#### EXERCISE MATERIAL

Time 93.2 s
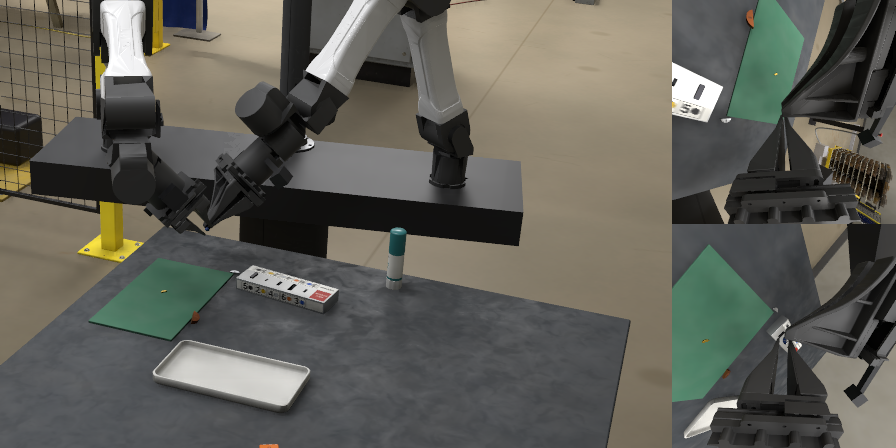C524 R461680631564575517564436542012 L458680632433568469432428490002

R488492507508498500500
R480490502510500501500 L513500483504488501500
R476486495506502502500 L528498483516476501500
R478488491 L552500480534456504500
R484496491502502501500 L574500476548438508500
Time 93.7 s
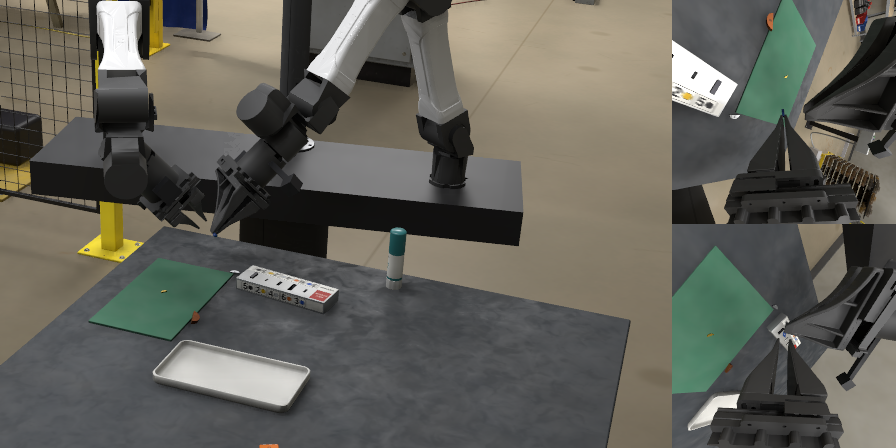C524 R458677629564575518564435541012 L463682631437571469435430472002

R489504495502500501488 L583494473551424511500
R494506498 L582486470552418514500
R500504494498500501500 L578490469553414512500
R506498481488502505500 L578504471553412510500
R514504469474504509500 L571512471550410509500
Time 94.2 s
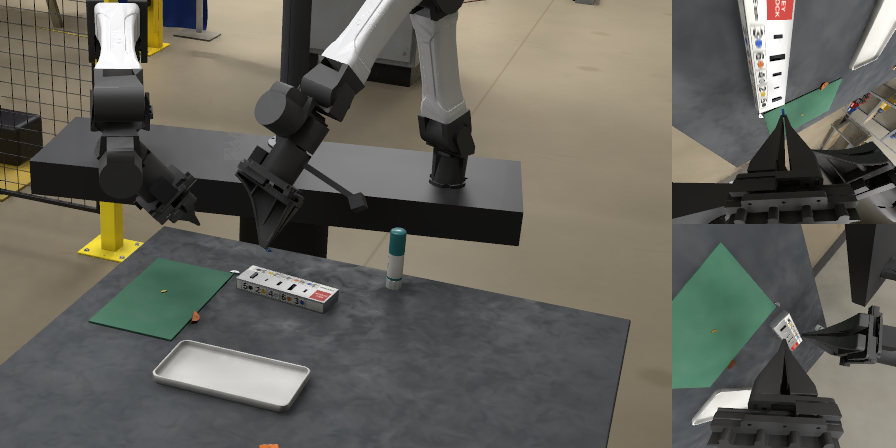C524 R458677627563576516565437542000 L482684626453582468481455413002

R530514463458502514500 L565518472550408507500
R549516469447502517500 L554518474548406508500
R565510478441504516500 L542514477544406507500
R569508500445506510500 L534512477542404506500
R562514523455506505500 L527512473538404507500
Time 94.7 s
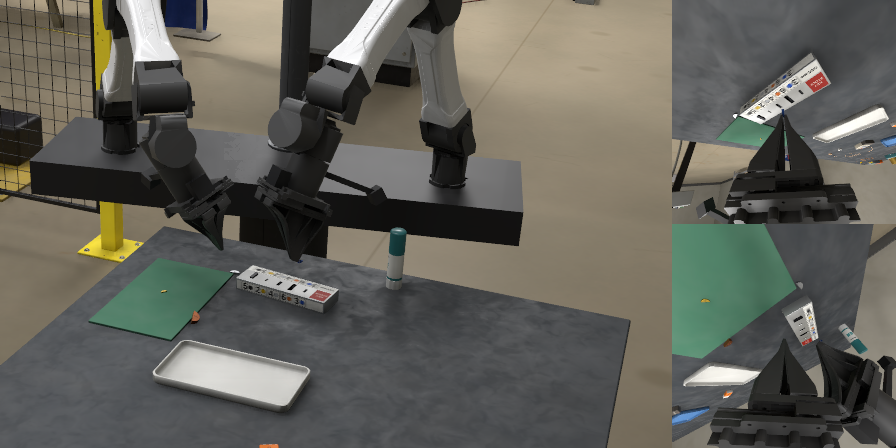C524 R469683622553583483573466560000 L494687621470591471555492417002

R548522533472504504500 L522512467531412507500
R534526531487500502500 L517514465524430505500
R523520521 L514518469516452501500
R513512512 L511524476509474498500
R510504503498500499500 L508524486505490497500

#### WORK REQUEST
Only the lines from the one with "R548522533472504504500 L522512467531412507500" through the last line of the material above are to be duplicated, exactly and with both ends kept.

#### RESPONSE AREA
R548522533472504504500 L522512467531412507500
R534526531487500502500 L517514465524430505500
R523520521 L514518469516452501500
R513512512 L511524476509474498500
R510504503498500499500 L508524486505490497500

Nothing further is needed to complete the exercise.